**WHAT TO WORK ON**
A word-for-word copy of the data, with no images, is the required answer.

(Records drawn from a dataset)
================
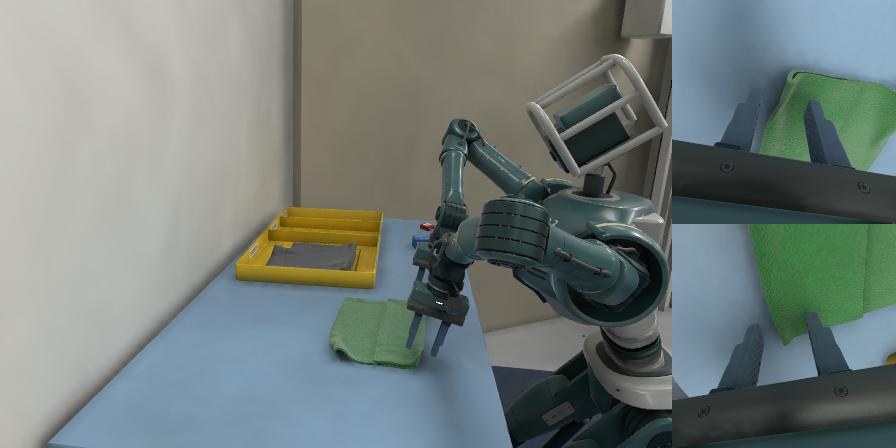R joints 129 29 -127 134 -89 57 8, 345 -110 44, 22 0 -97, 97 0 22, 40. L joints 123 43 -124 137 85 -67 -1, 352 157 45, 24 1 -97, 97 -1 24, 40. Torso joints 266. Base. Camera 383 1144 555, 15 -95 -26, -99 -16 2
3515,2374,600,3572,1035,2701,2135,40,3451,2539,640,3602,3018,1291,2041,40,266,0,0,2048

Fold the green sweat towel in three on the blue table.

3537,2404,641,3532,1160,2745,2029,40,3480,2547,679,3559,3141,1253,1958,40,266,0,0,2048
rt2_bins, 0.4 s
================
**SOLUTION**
R joints 129 29 -127 134 -89 57 8, 345 -110 44, 22 0 -97, 97 0 22, 40. L joints 123 43 -124 137 85 -67 -1, 352 157 45, 24 1 -97, 97 -1 24, 40. Torso joints 266. Base. Camera 383 1144 555, 15 -95 -26, -99 -16 2
3515,2374,600,3572,1035,2701,2135,40,3451,2539,640,3602,3018,1291,2041,40,266,0,0,2048

Fold the green sweat towel in three on the blue table.

3537,2404,641,3532,1160,2745,2029,40,3480,2547,679,3559,3141,1253,1958,40,266,0,0,2048
rt2_bins, 0.4 s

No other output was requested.